Our financial markets have reacted to these events. Share prices have been falling and volatility has risen, due to the general uncertainty and indirect effects of the war. Bond yields have gone up, but spreads remain rather contained, implying limited fragmentation; meanwhile, share prices have recovered from the initial shock.

So far, the markets’ functioning remained intact. We have not experienced severe strains in money or security markets or liquidity shortages in the banking system.

Going forward

Looking further ahead, there are nevertheless some potential risks and indirect effects that could affect the EU financial system and could therefore become more of a concern. Foremost, there is the prospect of slower economic growth in the EU and higher inflationary pressures, coupled with the loss of business and consumer confidence and increased risk aversion. This could create a difficult environment for the financial sector. A weakening economic outlook would be negative for bank earnings and asset quality, putting pressure on bank profitability.

Higher risk aversion in the banking sector could result in reduced lending to the real economy. Such second-round effects may be particularly sizeable for Member States that have significant economic or financial links with Russia or are most exposed to price increases in energy or non-energy commodities.

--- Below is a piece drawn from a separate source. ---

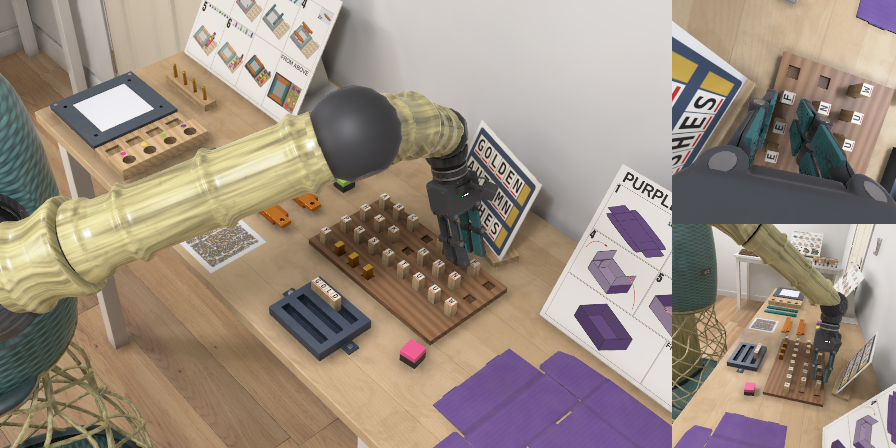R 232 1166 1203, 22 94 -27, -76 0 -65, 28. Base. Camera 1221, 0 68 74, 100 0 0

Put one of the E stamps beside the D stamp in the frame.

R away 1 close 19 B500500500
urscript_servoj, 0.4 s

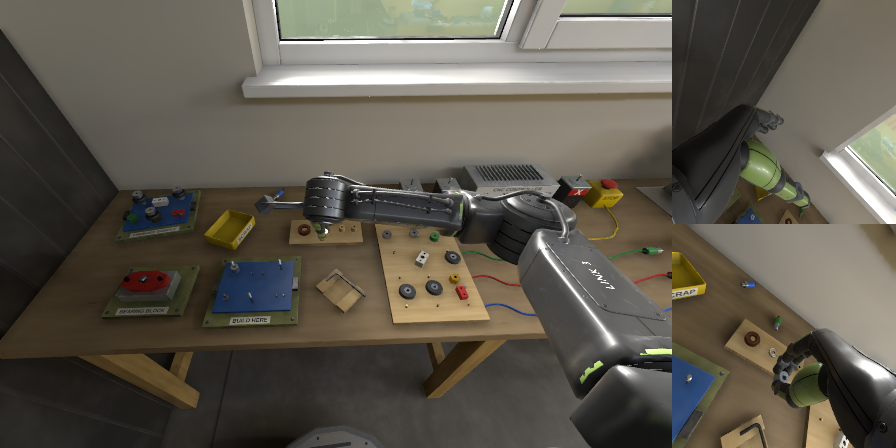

We should not forget that our financial institutions have become much more resilient in the last decade, not least due to the strong regulatory and supervisory framework developed and implemented within the EU. Bank balance sheets remain healthy overall, owing to robust capital positions and fewer non-performing loans. Altogether, this should enable the financial sector to weather this storm well.

The EU’s sanctions on Russia and Belarus are designed to make it harder, financially, for them to pursue their attack on Ukraine. Even the limited period from the beginning of imposition of sanctions shows that they are indeed working. It is also important to note that patience is required to see them work best.